MUMBAI — The brothels look brighter, the alleyways are cleaner, and a stirring soundtrack accompanies the protagonists, but a new Bollywood film set in Mumbai’s red-light district has struck a chord with India’s roughly one million sex workers.
“Gangubai Kathiawadi” is a biopic telling the story of a sex worker of the same name who went from being a young trafficking victim to fight for the rights of women working in the trade in the 1950s, a battle still being fought today, Thomson Reuters Foundation reported.
Many sex workers in Kamathipura (Mumbai’s red-light district) and across India say the film starring celebrated actress Alia Bhatt shows rare understanding of their everyday struggles.
“We saw the film carefully, minutely. There have been so many films on women like us, but none that raised these issues,” said Kiran Deshmukh, president of National Network of Sex Workers.

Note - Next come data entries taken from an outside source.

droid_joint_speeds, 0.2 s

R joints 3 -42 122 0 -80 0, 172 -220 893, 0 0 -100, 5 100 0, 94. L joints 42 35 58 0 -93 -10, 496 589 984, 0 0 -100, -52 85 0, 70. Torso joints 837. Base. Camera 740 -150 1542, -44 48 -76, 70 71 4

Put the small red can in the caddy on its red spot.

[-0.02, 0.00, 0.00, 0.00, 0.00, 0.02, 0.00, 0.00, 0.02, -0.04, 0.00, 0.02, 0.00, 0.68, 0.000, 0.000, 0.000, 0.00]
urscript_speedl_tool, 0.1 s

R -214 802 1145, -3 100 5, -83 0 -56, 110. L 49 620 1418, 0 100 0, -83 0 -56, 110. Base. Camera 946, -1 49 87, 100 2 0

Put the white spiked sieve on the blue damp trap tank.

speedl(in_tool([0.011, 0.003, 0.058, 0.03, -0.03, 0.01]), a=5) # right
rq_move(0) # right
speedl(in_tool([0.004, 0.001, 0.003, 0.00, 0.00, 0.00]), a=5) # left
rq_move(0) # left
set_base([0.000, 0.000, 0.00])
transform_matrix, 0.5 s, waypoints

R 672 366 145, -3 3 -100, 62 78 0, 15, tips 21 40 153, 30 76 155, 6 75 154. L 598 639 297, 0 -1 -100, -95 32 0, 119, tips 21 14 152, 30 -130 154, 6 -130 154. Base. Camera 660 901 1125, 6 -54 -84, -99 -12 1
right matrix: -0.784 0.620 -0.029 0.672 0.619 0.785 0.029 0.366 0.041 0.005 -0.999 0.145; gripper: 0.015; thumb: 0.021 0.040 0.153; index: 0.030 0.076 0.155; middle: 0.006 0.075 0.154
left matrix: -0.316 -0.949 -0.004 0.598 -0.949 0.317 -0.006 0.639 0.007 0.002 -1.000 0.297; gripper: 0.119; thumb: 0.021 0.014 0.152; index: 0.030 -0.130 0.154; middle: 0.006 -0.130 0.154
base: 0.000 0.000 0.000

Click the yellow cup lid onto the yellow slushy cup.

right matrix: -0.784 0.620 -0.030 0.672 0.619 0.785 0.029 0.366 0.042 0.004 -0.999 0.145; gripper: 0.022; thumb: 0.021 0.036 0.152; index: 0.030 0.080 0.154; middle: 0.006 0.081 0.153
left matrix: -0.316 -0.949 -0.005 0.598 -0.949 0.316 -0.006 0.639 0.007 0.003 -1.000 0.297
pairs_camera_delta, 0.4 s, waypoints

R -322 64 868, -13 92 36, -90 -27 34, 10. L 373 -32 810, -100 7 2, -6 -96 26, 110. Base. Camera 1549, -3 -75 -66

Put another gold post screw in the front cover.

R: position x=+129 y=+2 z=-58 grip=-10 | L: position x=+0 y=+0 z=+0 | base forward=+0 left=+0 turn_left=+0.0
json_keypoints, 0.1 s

“People believe what they see in Bollywood films. And this film has shown that sex work is work and that this work helps us live our lives and feed and raise our children,” Deshmukh told the Thomson Reuters Foundation.
Sex workers are one of India’s most marginalised groups. While prostitution is legal in India, most related activities such as soliciting, pimping and running a brothel are crimes, meaning sex workers face frequent run-ins with the police.

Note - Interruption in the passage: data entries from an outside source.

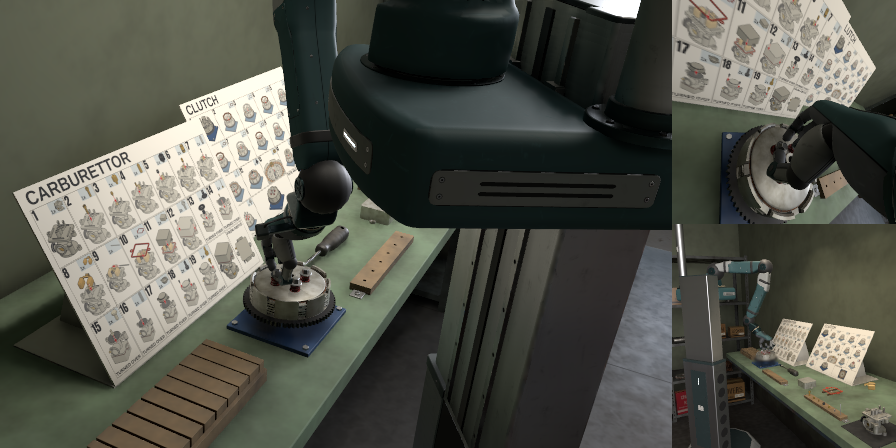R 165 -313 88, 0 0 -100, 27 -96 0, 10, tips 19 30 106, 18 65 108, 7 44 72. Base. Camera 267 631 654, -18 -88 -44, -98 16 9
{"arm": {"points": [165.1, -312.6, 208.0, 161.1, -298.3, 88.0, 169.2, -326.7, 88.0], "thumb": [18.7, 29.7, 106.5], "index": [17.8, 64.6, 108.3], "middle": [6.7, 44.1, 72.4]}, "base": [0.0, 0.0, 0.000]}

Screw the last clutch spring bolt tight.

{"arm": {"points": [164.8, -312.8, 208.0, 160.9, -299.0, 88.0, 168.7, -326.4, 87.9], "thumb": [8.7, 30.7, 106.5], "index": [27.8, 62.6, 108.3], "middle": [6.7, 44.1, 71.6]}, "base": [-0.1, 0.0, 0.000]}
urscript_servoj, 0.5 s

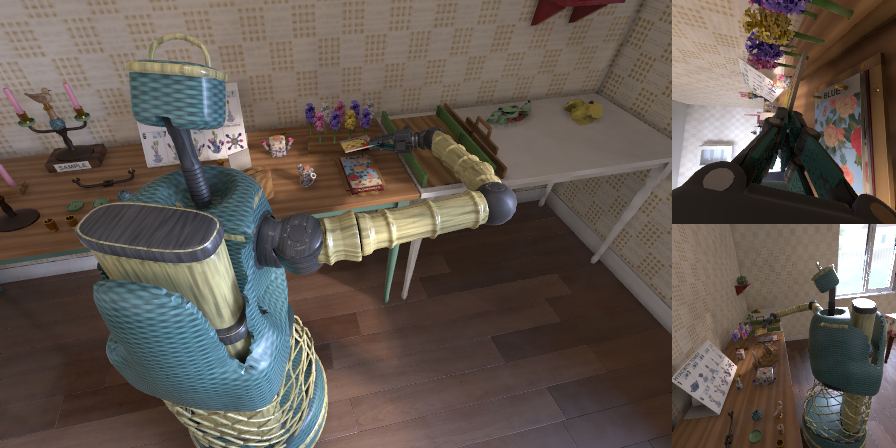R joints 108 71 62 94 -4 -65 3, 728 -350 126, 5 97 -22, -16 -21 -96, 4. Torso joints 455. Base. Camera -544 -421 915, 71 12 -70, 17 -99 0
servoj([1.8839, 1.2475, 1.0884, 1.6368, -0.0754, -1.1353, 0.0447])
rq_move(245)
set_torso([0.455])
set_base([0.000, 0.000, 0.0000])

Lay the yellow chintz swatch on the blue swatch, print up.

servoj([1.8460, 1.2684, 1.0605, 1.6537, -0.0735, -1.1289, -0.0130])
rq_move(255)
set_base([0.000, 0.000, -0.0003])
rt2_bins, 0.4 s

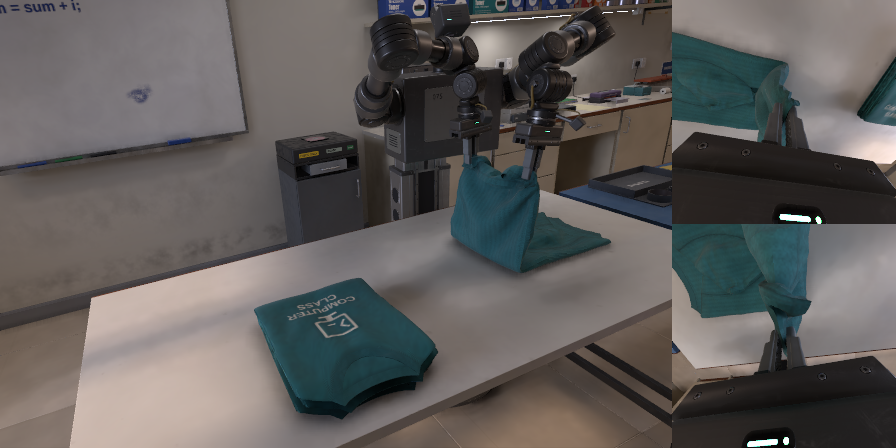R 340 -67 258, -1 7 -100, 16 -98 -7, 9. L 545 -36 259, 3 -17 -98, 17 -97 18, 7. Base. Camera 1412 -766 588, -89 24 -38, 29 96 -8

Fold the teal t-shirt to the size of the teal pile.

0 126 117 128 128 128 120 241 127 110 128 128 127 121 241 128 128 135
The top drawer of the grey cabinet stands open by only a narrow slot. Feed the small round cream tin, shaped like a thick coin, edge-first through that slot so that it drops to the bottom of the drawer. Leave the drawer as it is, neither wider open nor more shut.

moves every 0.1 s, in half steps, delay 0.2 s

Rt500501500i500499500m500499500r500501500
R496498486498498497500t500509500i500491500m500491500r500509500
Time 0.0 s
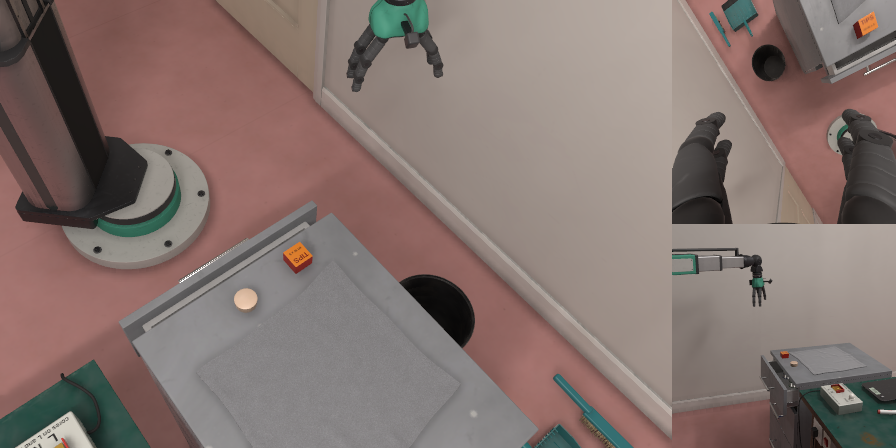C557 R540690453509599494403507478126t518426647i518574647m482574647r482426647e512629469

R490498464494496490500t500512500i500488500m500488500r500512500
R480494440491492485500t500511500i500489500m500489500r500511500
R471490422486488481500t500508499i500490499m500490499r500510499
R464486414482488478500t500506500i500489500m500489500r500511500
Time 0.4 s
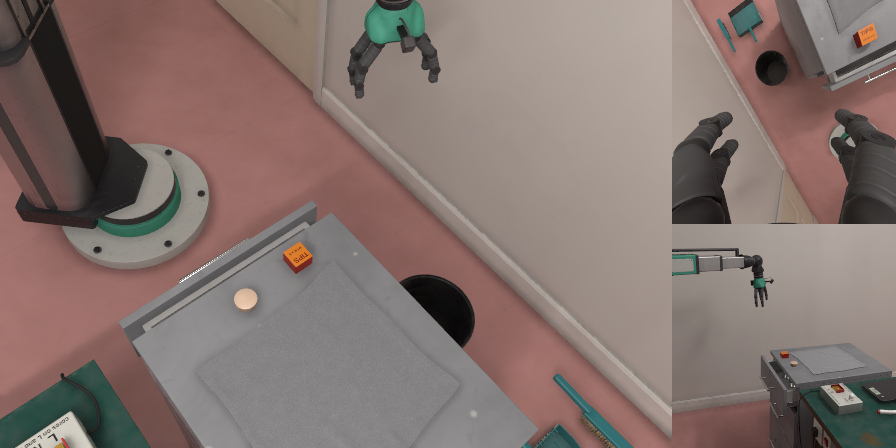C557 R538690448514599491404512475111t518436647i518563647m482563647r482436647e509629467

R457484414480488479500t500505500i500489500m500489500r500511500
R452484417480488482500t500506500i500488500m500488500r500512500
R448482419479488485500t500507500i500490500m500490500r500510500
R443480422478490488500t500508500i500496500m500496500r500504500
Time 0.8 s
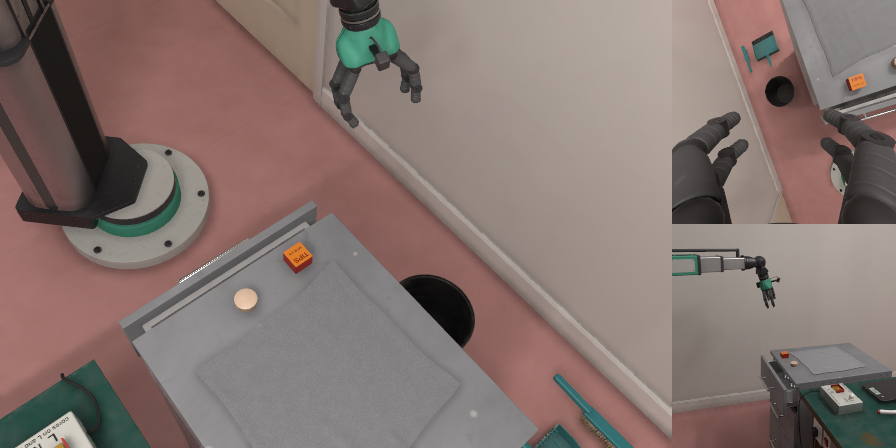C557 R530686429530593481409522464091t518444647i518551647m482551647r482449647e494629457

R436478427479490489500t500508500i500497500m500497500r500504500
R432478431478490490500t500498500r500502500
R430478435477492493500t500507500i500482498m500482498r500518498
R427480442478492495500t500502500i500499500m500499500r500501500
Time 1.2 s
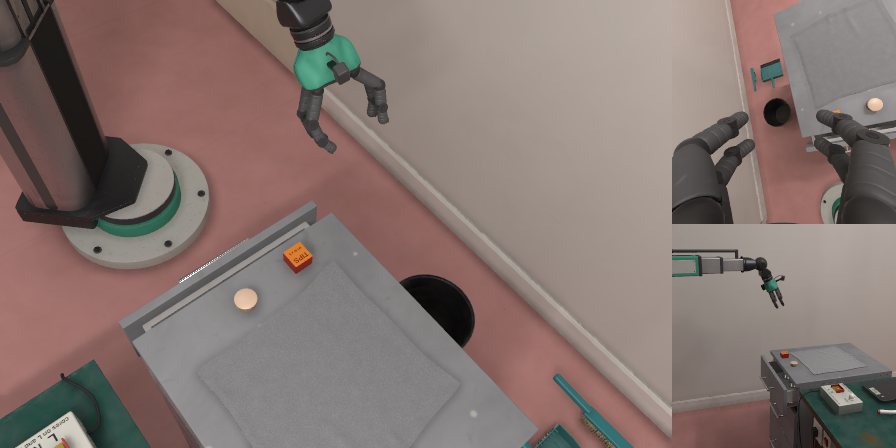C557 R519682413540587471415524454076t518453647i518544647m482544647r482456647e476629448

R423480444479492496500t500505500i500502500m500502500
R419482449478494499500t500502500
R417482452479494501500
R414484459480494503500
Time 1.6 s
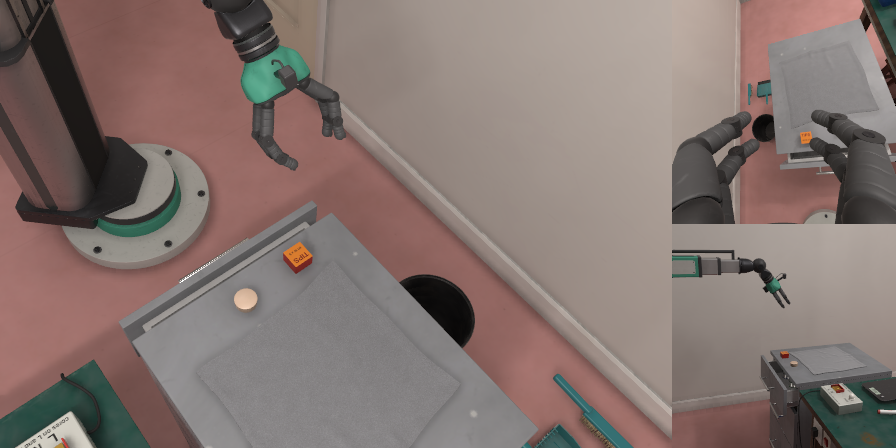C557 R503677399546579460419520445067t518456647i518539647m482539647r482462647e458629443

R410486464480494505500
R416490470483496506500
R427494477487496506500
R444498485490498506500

Most are unable to vote, open bank accounts or access state subsidies for food because they lack the necessary identity documents, and many end up trapped in debt, after taking out loans from unscrupulous private moneylenders.
“We’ve struggled for 30 years to have women of Kamathipura open bank accounts,” said Priti Patkar, founder of Prerana, a nonprofit that works with the children of sex workers, helping them secure school admissions.

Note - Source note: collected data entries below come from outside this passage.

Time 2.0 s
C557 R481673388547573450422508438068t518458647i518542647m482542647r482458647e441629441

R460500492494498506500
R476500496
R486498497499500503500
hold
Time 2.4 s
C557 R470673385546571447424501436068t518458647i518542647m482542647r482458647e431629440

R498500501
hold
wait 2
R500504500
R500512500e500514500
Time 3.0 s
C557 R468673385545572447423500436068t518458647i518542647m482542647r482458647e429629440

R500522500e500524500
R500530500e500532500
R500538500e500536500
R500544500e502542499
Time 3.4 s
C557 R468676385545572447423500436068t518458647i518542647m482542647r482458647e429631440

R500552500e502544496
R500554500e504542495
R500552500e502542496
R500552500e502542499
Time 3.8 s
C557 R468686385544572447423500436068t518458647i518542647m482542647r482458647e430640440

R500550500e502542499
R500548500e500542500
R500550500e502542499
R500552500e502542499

But the COVID-19 pandemic has given impetus to calls for sex workers to be recognized as part of India’s vast informal labour force, and the release of “Gangubai Kathiawadi” has coincided with signs of progress.
Last year, the Supreme Court ordered the federal and local governments to start issuing ration and voter cards to sex workers, and in Mumbai, India’s financial capital where the film is set, work is already underway.
The film, which was also released on Netflix last month, has come at an “opportune time to continue the conversation,” said Aarthi Pai, general secretary of the nonprofit Sangram, which works with sex workers.
Queens of Mumbai
Adapted from a chapter in “Mafia Queens of Mumbai,” a book by journalists S. Hussain Zaidi and Jane Borges, the film breaks Bollywood’s usual sex worker mould, film critics said.
Calling it a “feminist film,” Meenakshi Shedde, independent film curator and South Asia delegate to the Berlin Film Festival said the movie, directed by Sanjay Leela Bhansali, was more powerful because it was a biopic.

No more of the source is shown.